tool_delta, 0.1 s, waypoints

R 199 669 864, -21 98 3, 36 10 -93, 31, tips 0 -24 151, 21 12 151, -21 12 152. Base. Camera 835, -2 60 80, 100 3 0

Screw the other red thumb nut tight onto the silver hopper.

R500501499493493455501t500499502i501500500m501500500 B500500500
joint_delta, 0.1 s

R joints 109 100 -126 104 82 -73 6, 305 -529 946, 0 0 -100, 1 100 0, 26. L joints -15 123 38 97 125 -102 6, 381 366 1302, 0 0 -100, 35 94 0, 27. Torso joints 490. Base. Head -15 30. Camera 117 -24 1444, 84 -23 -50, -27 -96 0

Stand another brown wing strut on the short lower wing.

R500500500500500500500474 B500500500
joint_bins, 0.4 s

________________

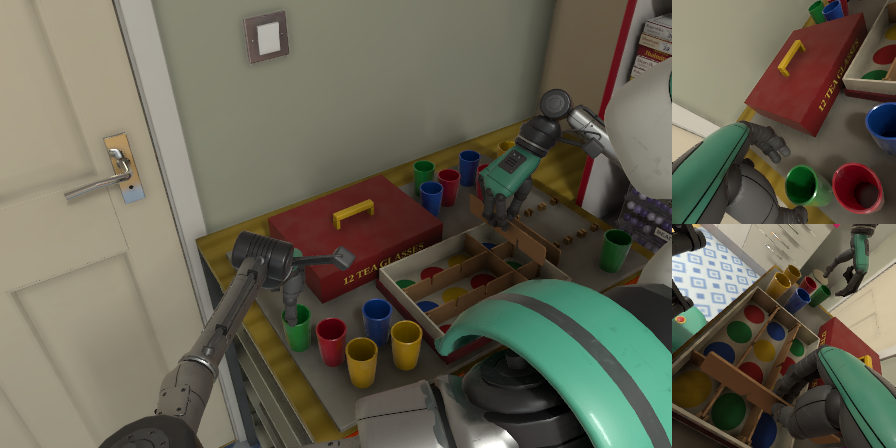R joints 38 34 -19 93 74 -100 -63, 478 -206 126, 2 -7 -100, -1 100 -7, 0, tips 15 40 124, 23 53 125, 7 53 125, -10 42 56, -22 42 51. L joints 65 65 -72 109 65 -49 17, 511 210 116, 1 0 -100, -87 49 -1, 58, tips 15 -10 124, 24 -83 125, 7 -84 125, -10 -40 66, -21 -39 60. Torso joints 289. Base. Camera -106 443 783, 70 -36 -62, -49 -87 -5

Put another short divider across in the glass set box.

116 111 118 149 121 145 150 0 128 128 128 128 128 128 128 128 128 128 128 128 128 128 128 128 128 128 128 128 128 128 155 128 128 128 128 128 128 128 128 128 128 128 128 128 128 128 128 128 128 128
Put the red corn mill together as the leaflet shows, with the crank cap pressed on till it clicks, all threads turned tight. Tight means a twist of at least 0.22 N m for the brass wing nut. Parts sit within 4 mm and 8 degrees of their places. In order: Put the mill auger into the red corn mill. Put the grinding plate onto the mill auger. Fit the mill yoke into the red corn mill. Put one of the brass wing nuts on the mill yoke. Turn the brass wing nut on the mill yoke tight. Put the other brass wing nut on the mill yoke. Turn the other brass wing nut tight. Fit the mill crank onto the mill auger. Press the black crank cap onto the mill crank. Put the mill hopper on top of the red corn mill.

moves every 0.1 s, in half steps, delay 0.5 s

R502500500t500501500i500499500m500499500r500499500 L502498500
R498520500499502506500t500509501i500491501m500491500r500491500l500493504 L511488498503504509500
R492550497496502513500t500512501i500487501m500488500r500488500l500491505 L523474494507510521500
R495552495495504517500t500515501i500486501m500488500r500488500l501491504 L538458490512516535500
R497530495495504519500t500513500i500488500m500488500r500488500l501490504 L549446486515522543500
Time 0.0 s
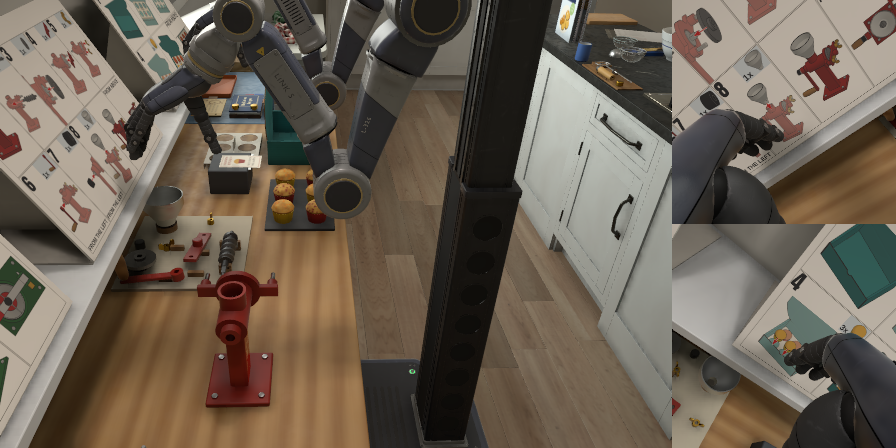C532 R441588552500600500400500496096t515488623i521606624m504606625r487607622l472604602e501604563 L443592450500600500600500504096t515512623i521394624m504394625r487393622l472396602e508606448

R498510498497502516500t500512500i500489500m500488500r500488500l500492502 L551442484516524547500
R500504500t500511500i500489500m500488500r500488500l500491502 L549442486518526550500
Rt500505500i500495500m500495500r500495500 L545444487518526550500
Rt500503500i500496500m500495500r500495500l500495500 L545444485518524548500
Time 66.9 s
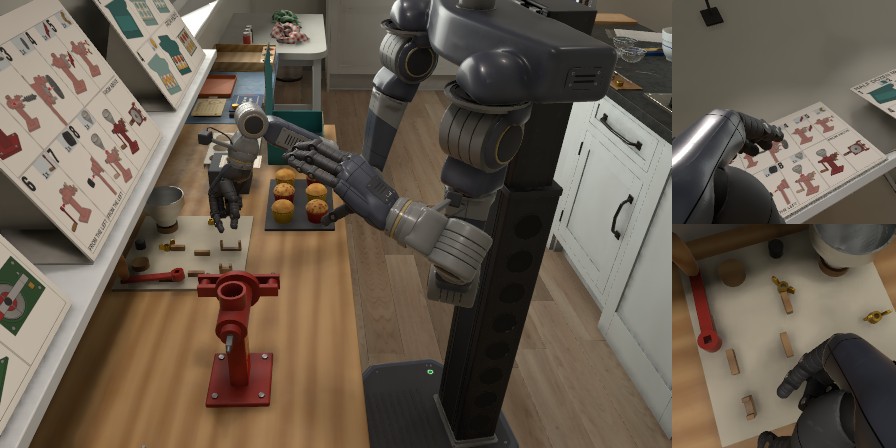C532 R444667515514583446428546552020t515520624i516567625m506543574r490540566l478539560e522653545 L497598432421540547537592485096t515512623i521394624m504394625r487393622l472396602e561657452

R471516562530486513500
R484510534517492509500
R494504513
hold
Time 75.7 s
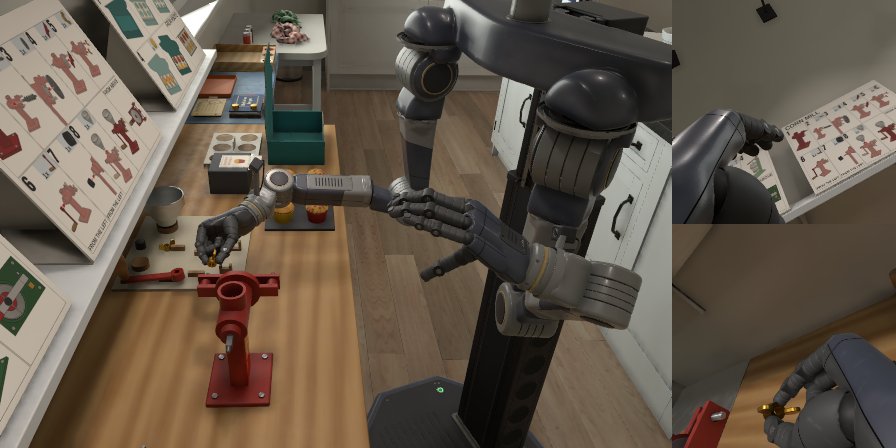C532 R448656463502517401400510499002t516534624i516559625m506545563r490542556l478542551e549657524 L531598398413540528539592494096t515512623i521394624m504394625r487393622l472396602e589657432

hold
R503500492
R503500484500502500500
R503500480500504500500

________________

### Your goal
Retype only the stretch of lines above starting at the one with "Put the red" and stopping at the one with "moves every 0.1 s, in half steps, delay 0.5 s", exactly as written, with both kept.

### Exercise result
Put the red corn mill together as the leaflet shows, with the crank cap pressed on till it clicks, all threads turned tight. Tight means a twist of at least 0.22 N m for the brass wing nut. Parts sit within 4 mm and 8 degrees of their places. In order: Put the mill auger into the red corn mill. Put the grinding plate onto the mill auger. Fit the mill yoke into the red corn mill. Put one of the brass wing nuts on the mill yoke. Turn the brass wing nut on the mill yoke tight. Put the other brass wing nut on the mill yoke. Turn the other brass wing nut tight. Fit the mill crank onto the mill auger. Press the black crank cap onto the mill crank. Put the mill hopper on top of the red corn mill.

moves every 0.1 s, in half steps, delay 0.5 s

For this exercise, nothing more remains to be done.